Затем наступили два долгих пустых часа. Около полудня вверх по дороге в сторону Бельгии проследовала рота пехоты. Люди шли гуськом по одной стороне дороги, держась в тени деревьев, с большими интервалами между группами — все это напоминало людей, отправляющихся на поиски приключений. Самолет вынудил пехоту заново карабкаться по лестнице лет, возвращал ее к обозу контрабандных торговцев корчемной солью, к затаившимся за изгородями игуанам, к военной тропе Последнего из Могикан.
Проходившему с последним взводом младшему лейтенанту и его солдатам, с которых уже градом катился пот, Гранж предложил выпить. Ему вдруг стало немного стыдно перед ними за свой непомерно богатый погреб. Впрочем, в то утро хотелось вкусить всего, что проходило по трассе: дорога присасывала вас своим гулом, как медицинская банка. Батальон пехотинцев направлялся для поддержки танковой дивизии; по словам лейтенанта, в Бельгии он освободит ее от охраны мостов.

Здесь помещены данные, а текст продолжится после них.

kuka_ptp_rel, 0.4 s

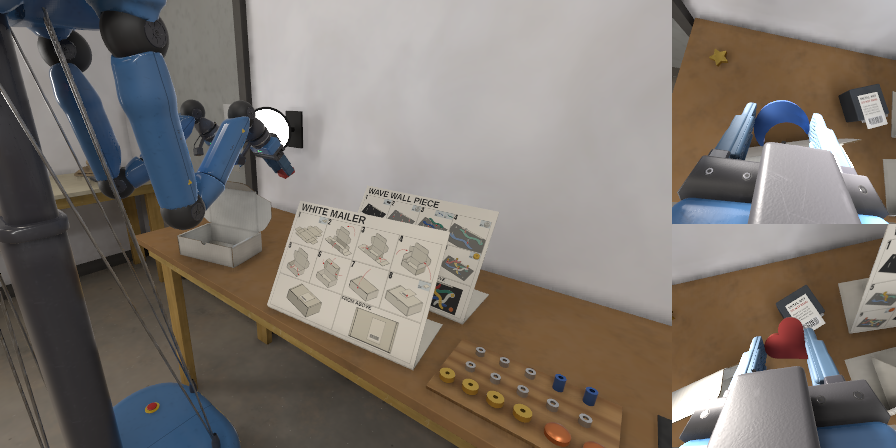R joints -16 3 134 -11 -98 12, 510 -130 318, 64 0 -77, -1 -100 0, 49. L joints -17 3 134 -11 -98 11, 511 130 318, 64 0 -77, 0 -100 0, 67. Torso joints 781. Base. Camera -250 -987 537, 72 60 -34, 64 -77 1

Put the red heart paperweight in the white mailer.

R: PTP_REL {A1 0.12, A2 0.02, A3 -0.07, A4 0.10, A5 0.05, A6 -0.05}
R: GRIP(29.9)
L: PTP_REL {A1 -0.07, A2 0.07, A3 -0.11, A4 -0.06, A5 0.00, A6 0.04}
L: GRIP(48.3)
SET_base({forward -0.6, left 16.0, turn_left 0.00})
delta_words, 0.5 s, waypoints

— Только у них моторы, а у нас — наши ноги, — пояснил он, розовый, улыбающийся, но чуть запыхавшийся, со стаканом в руке. — Там такой кавардак, уж поверьте мне. Нам еще долго не добраться до своих позиций.
Люди вновь отправились в путь. Их позиции на Мёзе были обстреляны утром. Они удалялись, двигаясь довольно странным образом: придерживаясь леса, чуть откинув голову, приподняв край каски, время от времени украдкой бросая быстрые взгляды наверх, в свободный просвет неба над дорогой.
После полудня на дороге появился другой кортеж, шествовавший в противоположном направлении: уезжали последние обитатели Фализов, в срочном порядке эвакуируемые на вокзалы Мёза. Обоз отличался хмурой, почти военной собранностью — ничего от омерзительного пафоса брошенных в панике ферм, заплевывающих дворы куриными перьями из своих разорвавшихся перин. Народу в Фализах оставалось крайне мало: старики и дети, навьюченные багажом, уехали с наступлением зимы; чувствовалось также, что это было население старой пограничной области, в календаре у которого, помимо мороза и града, всегда имелось место и для других непредвиденных случайностей. Выселенные из домов, они уходили скорее достойно, не призывая в свидетели небо и не ропща, привычные к сжатым предуведомлениям, как люди, которым военные власти уступили несколько клочков земли на стрельбище. Женщины, почти все молодые, тихонько плакали, восседая на аккуратно увязанных простынями тюках с бельем; молча, но с весьма непреклонным видом шли за повозками мужчины; даже сын Биоро ковылял за своей животиной, воинственно штурмуя дорогу деревянной ногой. Он увозил в повозке мадам Тране, волосы которой были стянуты алым платком — прислонившаяся к бортику, уже потерявшая свежий вид из-за пота и дорожной тряски, она походила на русскую бабу; облако нищеты и пыли окутывало скудный обоз дорожного цвета, и не только одна тревога внезапно старила лица; чья-то могучая рука мешала карты, люди вступали в мир скорых проводов и расставаний на неопределенный срок; кортеж проплывал перед глазами, окрашенный уже поблекшим, полинявшим цветом воспоминаний. Оливон обнял мадам Тране, но и место, и взгляды стесняли его; в последний момент он лишь смачно, по-крестьянски поцеловал ее в щеку.